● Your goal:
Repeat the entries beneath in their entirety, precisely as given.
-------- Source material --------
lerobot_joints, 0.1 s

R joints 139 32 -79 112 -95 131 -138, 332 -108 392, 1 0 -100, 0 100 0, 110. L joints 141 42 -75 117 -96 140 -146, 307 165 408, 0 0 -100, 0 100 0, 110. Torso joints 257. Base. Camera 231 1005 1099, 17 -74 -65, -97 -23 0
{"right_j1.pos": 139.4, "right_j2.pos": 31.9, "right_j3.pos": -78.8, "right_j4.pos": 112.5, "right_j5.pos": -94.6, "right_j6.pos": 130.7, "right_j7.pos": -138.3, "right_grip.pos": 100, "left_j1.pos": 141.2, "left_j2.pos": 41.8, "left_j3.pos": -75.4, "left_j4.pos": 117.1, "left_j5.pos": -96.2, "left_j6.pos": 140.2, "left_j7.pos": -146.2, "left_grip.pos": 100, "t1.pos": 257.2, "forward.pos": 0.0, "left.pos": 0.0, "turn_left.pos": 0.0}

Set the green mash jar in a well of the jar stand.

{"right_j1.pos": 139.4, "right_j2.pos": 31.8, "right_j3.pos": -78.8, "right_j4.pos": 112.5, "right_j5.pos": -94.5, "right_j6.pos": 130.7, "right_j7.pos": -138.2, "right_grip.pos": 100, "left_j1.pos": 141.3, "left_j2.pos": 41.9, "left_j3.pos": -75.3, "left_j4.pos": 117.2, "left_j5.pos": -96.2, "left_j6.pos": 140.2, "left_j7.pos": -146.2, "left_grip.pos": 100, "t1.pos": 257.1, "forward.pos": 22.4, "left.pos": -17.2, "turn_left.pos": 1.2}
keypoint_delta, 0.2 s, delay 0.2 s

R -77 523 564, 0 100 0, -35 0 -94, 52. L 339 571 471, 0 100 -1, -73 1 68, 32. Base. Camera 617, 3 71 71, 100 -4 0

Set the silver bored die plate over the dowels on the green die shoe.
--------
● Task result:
lerobot_joints, 0.1 s

R joints 139 32 -79 112 -95 131 -138, 332 -108 392, 1 0 -100, 0 100 0, 110. L joints 141 42 -75 117 -96 140 -146, 307 165 408, 0 0 -100, 0 100 0, 110. Torso joints 257. Base. Camera 231 1005 1099, 17 -74 -65, -97 -23 0
{"right_j1.pos": 139.4, "right_j2.pos": 31.9, "right_j3.pos": -78.8, "right_j4.pos": 112.5, "right_j5.pos": -94.6, "right_j6.pos": 130.7, "right_j7.pos": -138.3, "right_grip.pos": 100, "left_j1.pos": 141.2, "left_j2.pos": 41.8, "left_j3.pos": -75.4, "left_j4.pos": 117.1, "left_j5.pos": -96.2, "left_j6.pos": 140.2, "left_j7.pos": -146.2, "left_grip.pos": 100, "t1.pos": 257.2, "forward.pos": 0.0, "left.pos": 0.0, "turn_left.pos": 0.0}

Set the green mash jar in a well of the jar stand.

{"right_j1.pos": 139.4, "right_j2.pos": 31.8, "right_j3.pos": -78.8, "right_j4.pos": 112.5, "right_j5.pos": -94.5, "right_j6.pos": 130.7, "right_j7.pos": -138.2, "right_grip.pos": 100, "left_j1.pos": 141.3, "left_j2.pos": 41.9, "left_j3.pos": -75.3, "left_j4.pos": 117.2, "left_j5.pos": -96.2, "left_j6.pos": 140.2, "left_j7.pos": -146.2, "left_grip.pos": 100, "t1.pos": 257.1, "forward.pos": 22.4, "left.pos": -17.2, "turn_left.pos": 1.2}
keypoint_delta, 0.2 s, delay 0.2 s

R -77 523 564, 0 100 0, -35 0 -94, 52. L 339 571 471, 0 100 -1, -73 1 68, 32. Base. Camera 617, 3 71 71, 100 -4 0

Set the silver bored die plate over the dowels on the green die shoe.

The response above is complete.